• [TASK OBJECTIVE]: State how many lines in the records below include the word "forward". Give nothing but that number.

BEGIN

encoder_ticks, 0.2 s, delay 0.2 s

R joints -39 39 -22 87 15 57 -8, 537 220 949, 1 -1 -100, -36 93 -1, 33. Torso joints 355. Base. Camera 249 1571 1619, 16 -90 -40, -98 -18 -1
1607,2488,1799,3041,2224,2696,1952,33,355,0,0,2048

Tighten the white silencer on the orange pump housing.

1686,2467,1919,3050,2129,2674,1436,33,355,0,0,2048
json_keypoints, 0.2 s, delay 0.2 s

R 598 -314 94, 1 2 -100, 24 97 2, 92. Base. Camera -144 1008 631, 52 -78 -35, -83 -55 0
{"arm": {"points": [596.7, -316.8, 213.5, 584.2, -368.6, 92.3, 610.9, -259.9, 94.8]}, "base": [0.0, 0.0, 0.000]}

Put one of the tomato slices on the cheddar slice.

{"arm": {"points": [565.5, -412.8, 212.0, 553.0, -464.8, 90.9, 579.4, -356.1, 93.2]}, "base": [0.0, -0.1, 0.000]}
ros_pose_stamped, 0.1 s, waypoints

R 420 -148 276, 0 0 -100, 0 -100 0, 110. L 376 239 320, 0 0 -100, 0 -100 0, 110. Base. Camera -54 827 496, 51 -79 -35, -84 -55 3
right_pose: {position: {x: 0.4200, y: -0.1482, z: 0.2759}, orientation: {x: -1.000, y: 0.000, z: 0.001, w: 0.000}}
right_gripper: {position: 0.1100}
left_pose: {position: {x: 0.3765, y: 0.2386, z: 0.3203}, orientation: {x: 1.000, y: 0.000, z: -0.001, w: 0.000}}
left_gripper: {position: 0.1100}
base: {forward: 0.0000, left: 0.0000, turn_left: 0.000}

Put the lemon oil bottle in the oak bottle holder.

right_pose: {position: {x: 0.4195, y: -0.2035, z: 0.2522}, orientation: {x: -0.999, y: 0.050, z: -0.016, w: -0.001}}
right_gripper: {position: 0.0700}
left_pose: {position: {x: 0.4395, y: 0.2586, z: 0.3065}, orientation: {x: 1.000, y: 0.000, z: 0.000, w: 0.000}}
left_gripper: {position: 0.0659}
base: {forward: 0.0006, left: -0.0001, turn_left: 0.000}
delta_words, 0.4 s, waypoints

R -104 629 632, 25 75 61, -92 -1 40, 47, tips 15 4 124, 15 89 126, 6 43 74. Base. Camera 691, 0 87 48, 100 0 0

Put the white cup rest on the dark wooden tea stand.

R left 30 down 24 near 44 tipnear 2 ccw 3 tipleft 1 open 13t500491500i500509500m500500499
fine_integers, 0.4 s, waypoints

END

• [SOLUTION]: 2